How to read a huge log file while remaining performant? - c#

I'm reading a 500MB+ log file, I was wondering which would be faster in terms of speed.
I want to be able to scroll through the ~1mil entries, but shouldn't be slow because of the virtual mode(hopefully). It loads successfully, however scrolling is a bit lagged.
Currently I'm using a listview in virtual mode.
QUESTION - virtual-retrieval-item function -
list storing each entry of log info, and the retrieve item call to display the specific indexes displayed of the list such as list[e.getindex]
store the beginning of each log info (position in the log file) to an list, then calling a read function to read from the position to the escape character (gets one log entry). For example first entry would read 0 - escape character, say the second entry would read 16-43, third, 43-60 (the size of the log entries all vary)
There are pros and cons of both, but I am curious to see what others think in terms of speed.
On one hand, (1) reads all the data of a 1mil entries into a list, then reads them from memory because virtual mode helps display only the items that is viewable at the time (approx 10). However the overhead is that all the data is in memory
With (2) there is no storage of actual log entries into memory, however it has to make a call to file to scan through the file, and start reading at a specific line. It has to make this call for each item.
Is there an alternate? These are the fastest ways in which were researched.

Related

Fastest way to draw a large text file in C# winforms

I have a large text file (~100MB) that I keep it's lines in a list of strings.
my Winform requires occasionally to show a part of it, for example 500,000 lines.
I have tried using a ListBox, RichTextBox and TextBox, but the drawing takes too much time.
for example, TextBox takes 25 seconds to show 500,000 lines,
whereas notepad opens a text file of this size immediately.
what will be the fastest solution for this purpose?
Why not open a file stream and just read the first few lines. You can use seek as the user scrolls in the file and display the appropriate lines. The point is - reading the whole file into memory takes to long so don't do that!
Starter Code
The following is a short code snippet that isn't complete but it should at least get you started:
// estimate the average line length in bytes somehow:
int averageLineLengthBytes = 100;
// also need to store the current scroll location in "lines"
int currentScroll = 0;
using (var binaryReader = new StreamReader(new FileStream(fileName, FileAccess.Read)))
{
if (binaryReader.BaseStream.CanSeek)
{
// seek the location to read:
binaryReader.BaseStream.Seek(averageLineLengthBytes * currentScroll, SeekOrigin.Begin);
// read the next few lines using this command
binaryReader.ReadLine();
}
else
{
// revert to a slower implementation here!
}
}
The biggest trick is going to be estimating how long the scroll bar needs to be (how many lines are in the file). For that you are going to have to either alter the scroll bar as the user scrolls or you can use prior knowledge of how long typical lines are in this file and estimate the length based on the total number of bytes. Either way, hope this helps!
A Note About Virtual Mode
Virtual mode is a method of using a ListBox or similar list control to load the items on an as needed basis. The control will execute a callback to retrieve the items based on an index when the user scrolls within the control. This is a viable solution only if your data meets the following criteria:
You must know (up front) the number of data items that you wish to present. If you need to read the entire file to get this total, it isn't going to work for you!
You must be able to retrieve a specific data item based an index for that item without reading the entire file.
You must be willing to present the data in an icon, small details, details or other supported format (or be willing to go to a ton of extra work to write a custom list view).
If you cannot meet these criteria, then virtual mode is not going to be particularly helpful. The answer I presented with seek will work regardless of whether or not you can perform these actions. Of course, if you can meet these minimum criteria, then by all means - look up virtual mode for list views and you should find some really useful information!
ListView have a Virtual Mode property. It allows you to only load the data are in view using the Retrieve Virtual Item Event. So when that event is trigger for item number 40,000 for example, you would perform a seek on the file read in the line.
You can also find example of a virtual list box on Microsoft. It really old, but it gives you a basic idea.

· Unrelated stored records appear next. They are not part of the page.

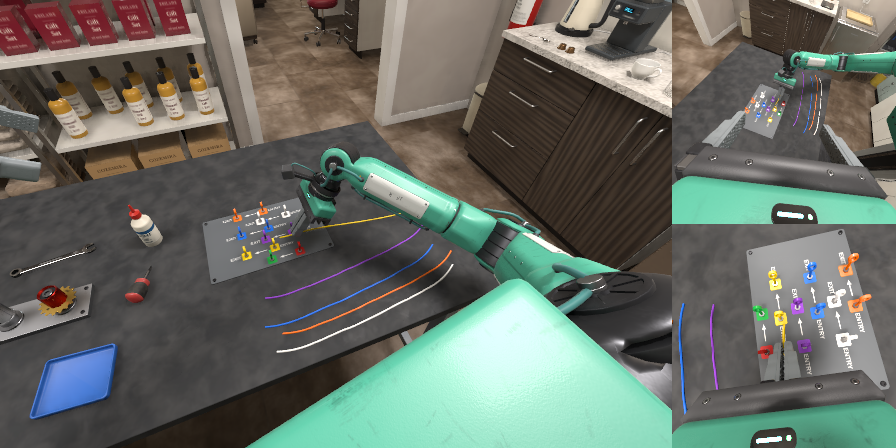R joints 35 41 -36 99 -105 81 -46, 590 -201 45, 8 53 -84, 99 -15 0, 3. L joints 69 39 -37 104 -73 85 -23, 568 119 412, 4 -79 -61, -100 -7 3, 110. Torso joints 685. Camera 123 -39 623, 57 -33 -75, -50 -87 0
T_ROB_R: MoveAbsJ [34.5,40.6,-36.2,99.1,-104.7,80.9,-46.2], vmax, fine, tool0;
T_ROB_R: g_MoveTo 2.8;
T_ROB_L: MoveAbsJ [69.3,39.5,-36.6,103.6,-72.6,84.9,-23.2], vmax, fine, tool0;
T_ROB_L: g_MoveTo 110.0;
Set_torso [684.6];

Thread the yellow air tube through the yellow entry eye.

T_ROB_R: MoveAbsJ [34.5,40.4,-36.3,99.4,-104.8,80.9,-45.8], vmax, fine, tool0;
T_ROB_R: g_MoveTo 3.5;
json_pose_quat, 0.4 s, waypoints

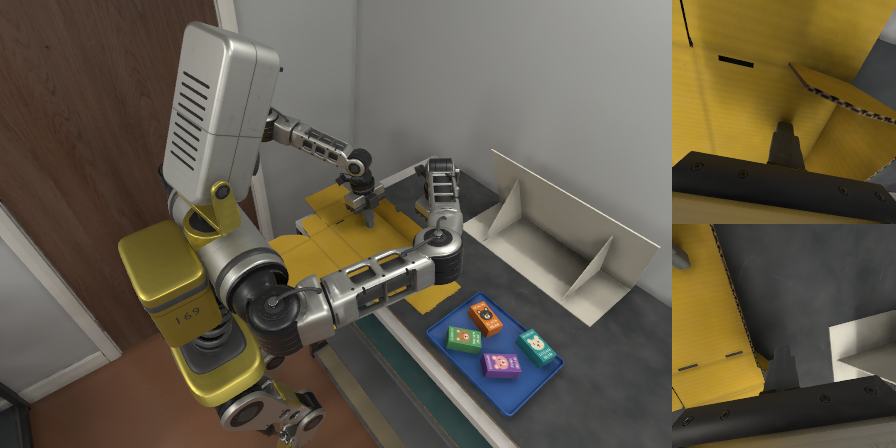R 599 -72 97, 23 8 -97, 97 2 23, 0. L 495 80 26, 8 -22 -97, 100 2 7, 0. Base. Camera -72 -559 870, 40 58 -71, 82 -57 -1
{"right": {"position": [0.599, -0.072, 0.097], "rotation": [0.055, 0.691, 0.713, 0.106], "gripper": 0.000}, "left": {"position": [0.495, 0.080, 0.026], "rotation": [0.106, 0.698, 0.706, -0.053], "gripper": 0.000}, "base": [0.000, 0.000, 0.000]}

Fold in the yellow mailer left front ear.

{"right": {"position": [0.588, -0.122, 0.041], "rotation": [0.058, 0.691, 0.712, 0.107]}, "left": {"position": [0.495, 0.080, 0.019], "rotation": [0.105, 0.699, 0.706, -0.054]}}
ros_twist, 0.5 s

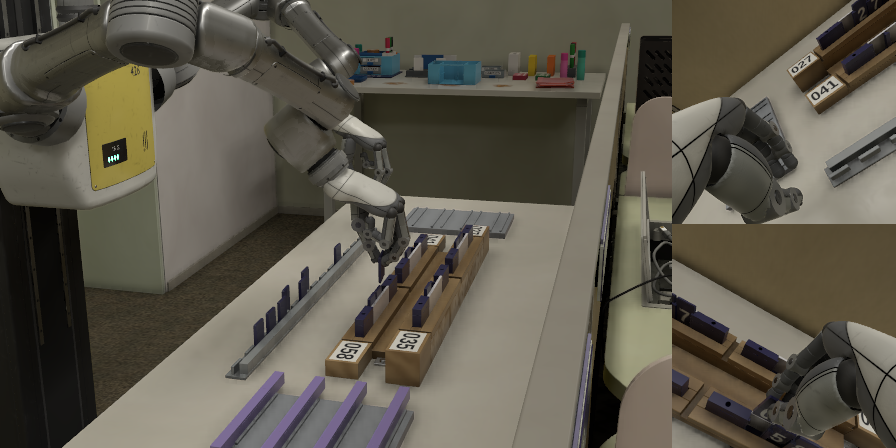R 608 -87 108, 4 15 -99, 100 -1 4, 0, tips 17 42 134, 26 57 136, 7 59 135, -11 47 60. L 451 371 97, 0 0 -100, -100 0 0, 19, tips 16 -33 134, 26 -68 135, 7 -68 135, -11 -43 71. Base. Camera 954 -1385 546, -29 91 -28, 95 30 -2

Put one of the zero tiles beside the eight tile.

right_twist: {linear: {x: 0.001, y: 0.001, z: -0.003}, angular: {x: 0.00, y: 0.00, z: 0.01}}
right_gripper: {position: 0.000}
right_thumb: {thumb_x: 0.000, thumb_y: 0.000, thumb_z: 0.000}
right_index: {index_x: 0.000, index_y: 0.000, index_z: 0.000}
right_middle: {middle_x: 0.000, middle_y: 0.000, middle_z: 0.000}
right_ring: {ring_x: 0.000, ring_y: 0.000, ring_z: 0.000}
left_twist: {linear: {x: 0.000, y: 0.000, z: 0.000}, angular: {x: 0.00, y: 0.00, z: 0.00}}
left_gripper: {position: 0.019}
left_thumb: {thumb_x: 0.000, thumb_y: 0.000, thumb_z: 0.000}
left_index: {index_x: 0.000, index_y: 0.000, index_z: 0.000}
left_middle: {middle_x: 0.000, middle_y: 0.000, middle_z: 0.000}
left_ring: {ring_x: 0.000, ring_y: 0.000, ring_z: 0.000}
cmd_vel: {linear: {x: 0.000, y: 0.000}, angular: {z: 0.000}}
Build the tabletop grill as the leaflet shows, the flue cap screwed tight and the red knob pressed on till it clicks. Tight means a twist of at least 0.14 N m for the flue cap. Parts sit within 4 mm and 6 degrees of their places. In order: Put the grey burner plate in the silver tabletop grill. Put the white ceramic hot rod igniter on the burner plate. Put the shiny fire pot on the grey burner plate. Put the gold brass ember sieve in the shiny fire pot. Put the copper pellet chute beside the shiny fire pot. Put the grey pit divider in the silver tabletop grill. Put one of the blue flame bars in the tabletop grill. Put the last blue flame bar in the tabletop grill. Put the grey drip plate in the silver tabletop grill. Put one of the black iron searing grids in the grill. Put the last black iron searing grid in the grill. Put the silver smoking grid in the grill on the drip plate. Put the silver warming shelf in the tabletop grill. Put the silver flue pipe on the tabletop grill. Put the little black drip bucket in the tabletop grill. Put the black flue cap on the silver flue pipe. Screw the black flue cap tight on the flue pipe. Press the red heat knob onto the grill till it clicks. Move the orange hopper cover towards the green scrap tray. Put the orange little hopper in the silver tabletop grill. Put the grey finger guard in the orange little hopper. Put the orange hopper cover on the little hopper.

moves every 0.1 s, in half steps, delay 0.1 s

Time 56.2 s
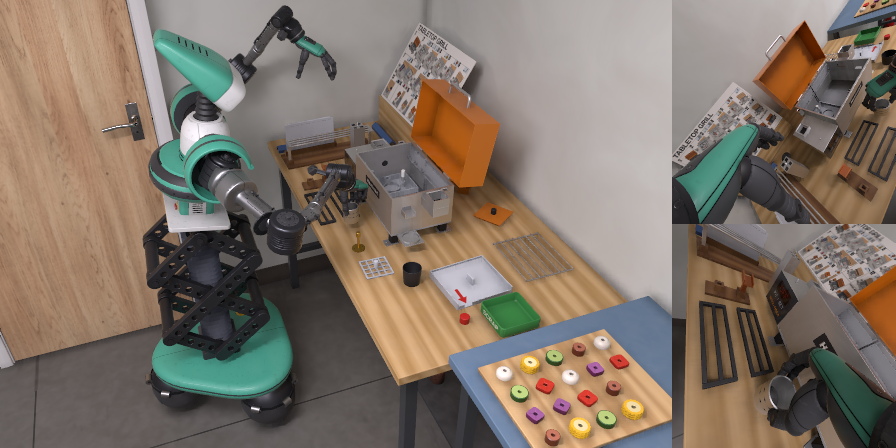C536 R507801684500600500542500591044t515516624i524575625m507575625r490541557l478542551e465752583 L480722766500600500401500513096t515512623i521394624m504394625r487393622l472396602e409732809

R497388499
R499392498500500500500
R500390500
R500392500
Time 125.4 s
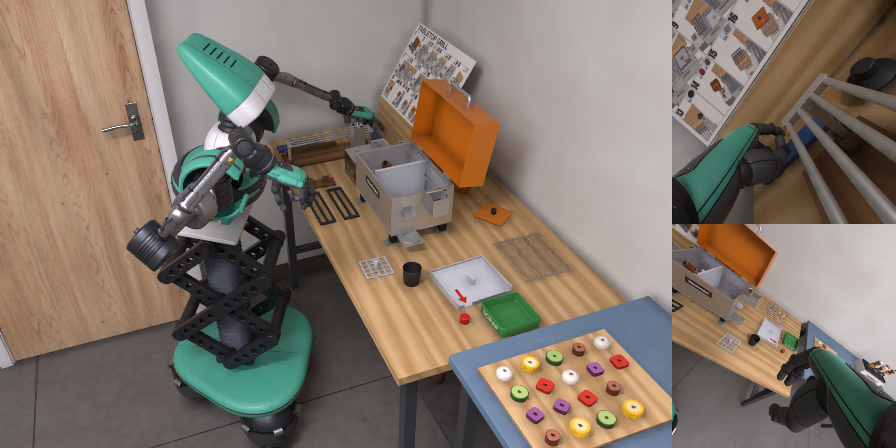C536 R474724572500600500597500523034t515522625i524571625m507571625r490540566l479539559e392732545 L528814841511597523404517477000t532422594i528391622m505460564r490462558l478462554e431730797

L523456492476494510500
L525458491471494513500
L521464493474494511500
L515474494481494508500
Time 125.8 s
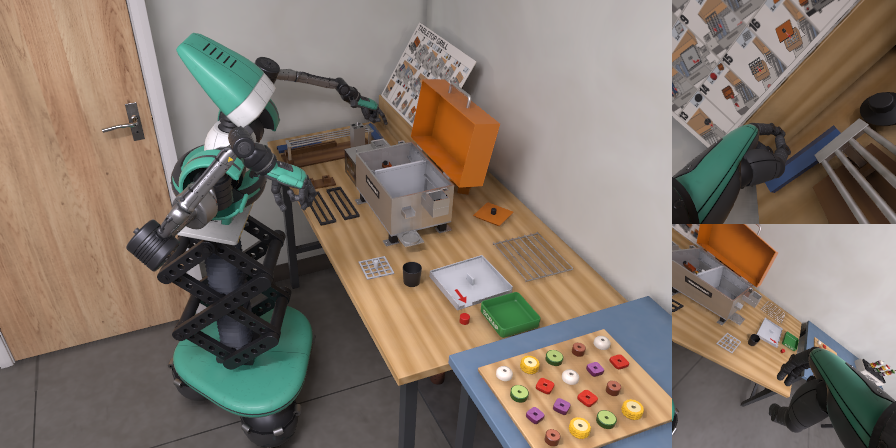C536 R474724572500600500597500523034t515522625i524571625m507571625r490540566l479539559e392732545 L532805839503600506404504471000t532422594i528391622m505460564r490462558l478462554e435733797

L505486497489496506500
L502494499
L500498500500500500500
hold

data structure for indexing big file

I need to build an index for a very big (50GB+) ASCII text file which will enable me to provide fast random read access to file (get nth line, get nth word in nth line). I've decided to use List<List<long>> map, where map[i][j] element is position of jth word of ith line in the file.
I will build the index sequentially, i.e. read the whole file and populating index with map.Add(new List<long>()) (new line) and map[i].Add(position) (new word). I will then retrieve specific word position with map[i][j].
The only problem I see is that I can't predict total count of lines/words, so I will bump into O(n) on every List reallocation, no idea of how I can avoid this.
Are there any other problems with the data structure I chose for the task? Which structure could be better?
UPD: File will not be altered during the runtime. There are no other ways to retrieve content except what I've listed.
Increasing size of a large list is very expensive operation; so, it's better to reserve list size at the beginning.
I'd suggest to use 2 lists. The first contains indexes of words within file, and the second contains indexes in the first list (index of the first word in the appropriate line).
You are very likely to exceed all available RAM. And when the system starts to page in/page out GC-managed RAM, performance of the program will be completely killed. I'd suggest to store your data in memory-mapped file rather than in managed memory. http://msdn.microsoft.com/en-us/library/dd997372.aspx
UPD memory mapped files are effective, when you need to work with huge amounts of data not fitting in RAM. Basically, it's your the only choice if your index becomes bigger than available RAM.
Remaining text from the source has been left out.